<?php
/**
 * AWS Textract Service
 * Handles all AWS Textract API interactions for document analysis
 */

namespace Redact\Classes;

class TextractService
{
    private string $awsKey;
    private string $awsSecret;
    private string $region;
    
    public function __construct(string $awsKey, string $awsSecret, string $region = 'us-east-1')
    {
        $this->awsKey = $awsKey;
        $this->awsSecret = $awsSecret;
        $this->region = $region;
    }
    
    /**
     * Analyze document with Textract (LAYOUT feature)
     *
     * @param string $imageData Binary image data
     * @return array Result array with success status and data
     */
    public function analyzeDocument(string $imageData): array
    {
        $endpoint = "https://textract.{$this->region}.amazonaws.com/";
        $service = 'textract';
        
        $payload = json_encode([
            'Document' => ['Bytes' => base64_encode($imageData)],
            'FeatureTypes' => ['LAYOUT']
        ]);
        
        $headers = $this->createAWSSignature(
            'POST',
            $endpoint,
            $service,
            $payload,
            'Textract.AnalyzeDocument'
        );
        
        return $this->executeCurlRequest($endpoint, $headers, $payload);
    }
    
    /**
     * Analyze document with Textract (TABLES and FORMS features)
     *
     * @param string $imageData Binary image data
     * @param array $featureTypes Feature types to analyze (default: ['TABLES', 'FORMS'])

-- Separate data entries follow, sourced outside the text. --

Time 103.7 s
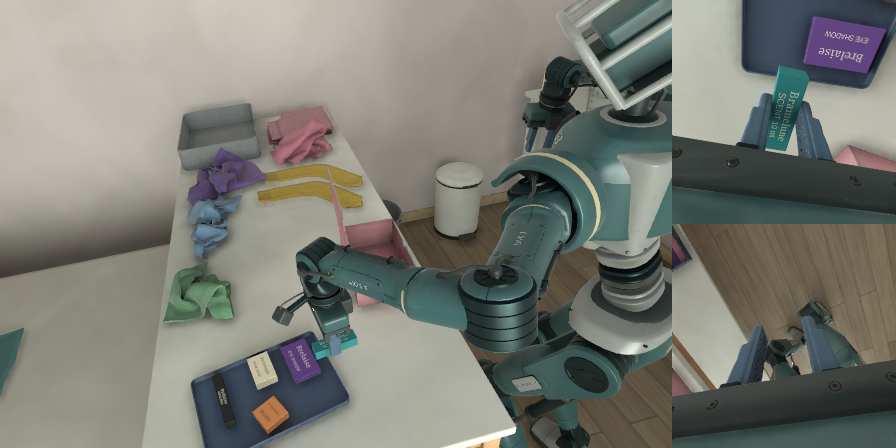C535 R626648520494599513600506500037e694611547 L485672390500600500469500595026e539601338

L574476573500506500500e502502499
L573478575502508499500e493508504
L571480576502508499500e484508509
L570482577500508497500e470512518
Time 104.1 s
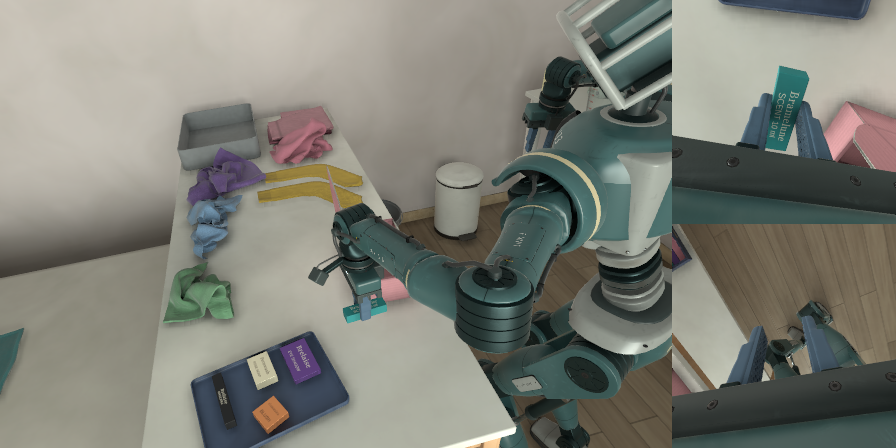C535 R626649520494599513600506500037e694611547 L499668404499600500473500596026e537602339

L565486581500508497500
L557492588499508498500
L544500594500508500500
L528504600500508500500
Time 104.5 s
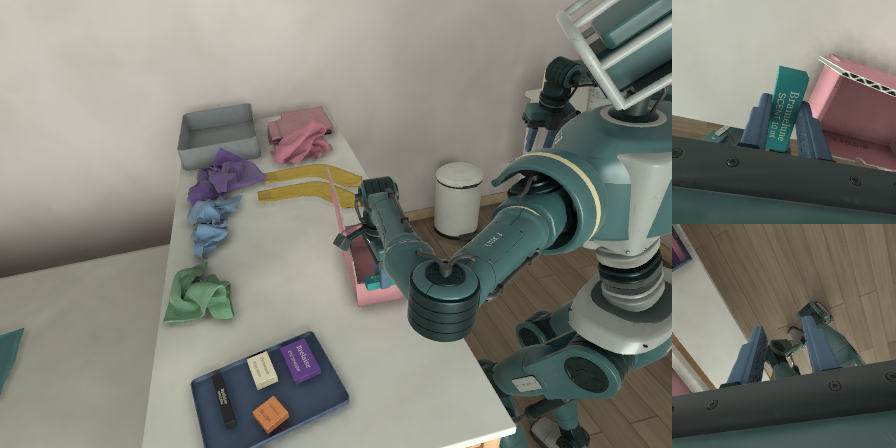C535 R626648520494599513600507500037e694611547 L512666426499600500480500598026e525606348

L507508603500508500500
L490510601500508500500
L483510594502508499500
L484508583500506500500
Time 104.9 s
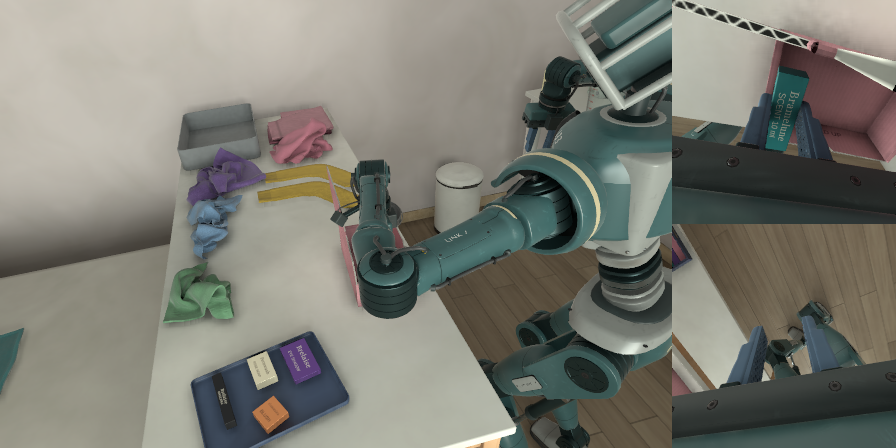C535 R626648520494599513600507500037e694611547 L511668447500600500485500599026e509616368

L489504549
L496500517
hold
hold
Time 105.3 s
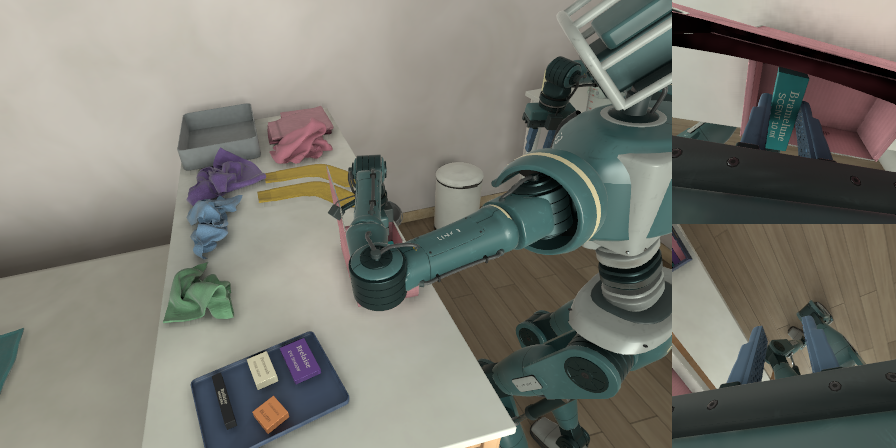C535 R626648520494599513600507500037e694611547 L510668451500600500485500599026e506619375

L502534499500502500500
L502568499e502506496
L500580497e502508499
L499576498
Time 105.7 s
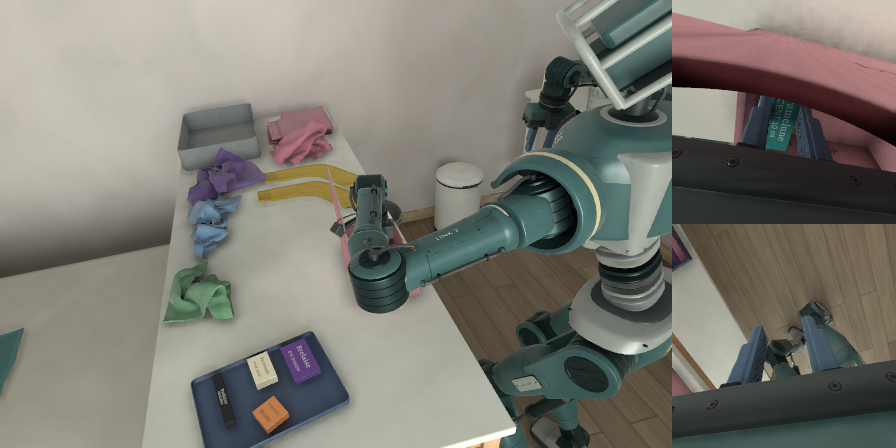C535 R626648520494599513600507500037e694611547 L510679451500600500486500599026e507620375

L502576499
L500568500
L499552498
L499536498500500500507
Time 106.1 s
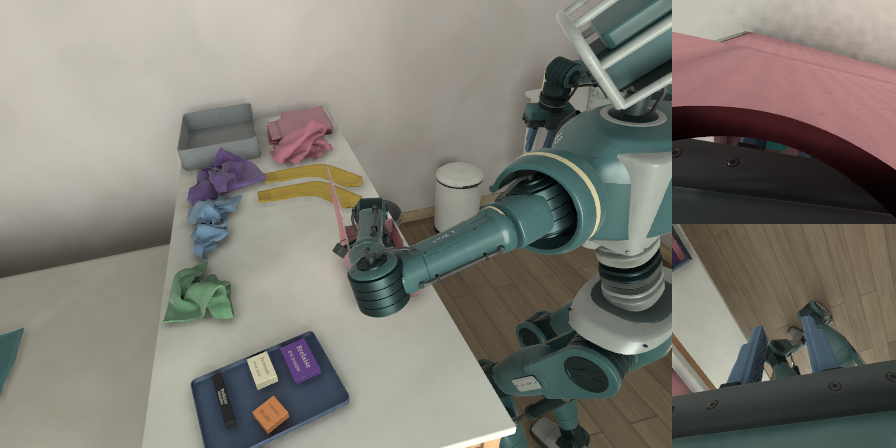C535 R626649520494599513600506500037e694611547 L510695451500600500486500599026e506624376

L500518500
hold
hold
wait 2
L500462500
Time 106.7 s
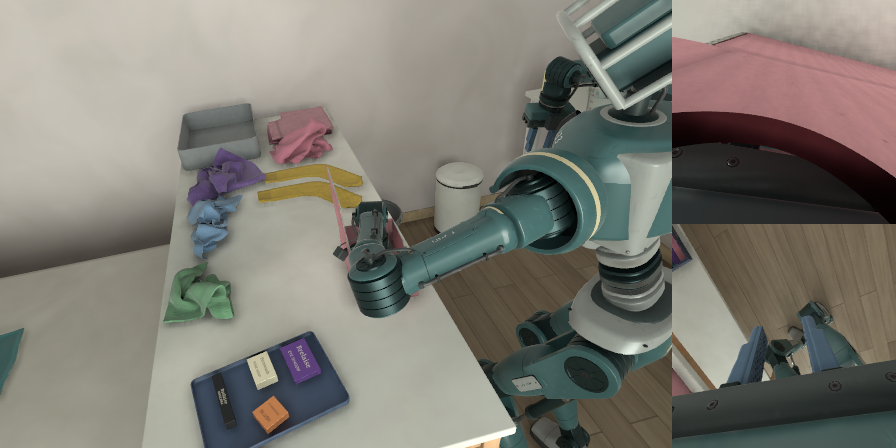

     * @return array Result array with success status and data
     */
    public function analyzeDocumentTables(string $imageData, array $featureTypes = ['TABLES', 'FORMS']): array
    {
        $endpoint = "https://textract.{$this->region}.amazonaws.com/";
        $service = 'textract';
        
        $payload = json_encode([
            'Document' => ['Bytes' => base64_encode($imageData)],
            'FeatureTypes' => $featureTypes
        ]);
        
        $headers = $this->createAWSSignature(
            'POST',
            $endpoint,
            $service,
            $payload,
            'Textract.AnalyzeDocument'
        );
        
        return $this->executeCurlRequest($endpoint, $headers, $payload);
    }
    
    /**
     * Analyze document with all Textract features (LAYOUT, TABLES, FORMS)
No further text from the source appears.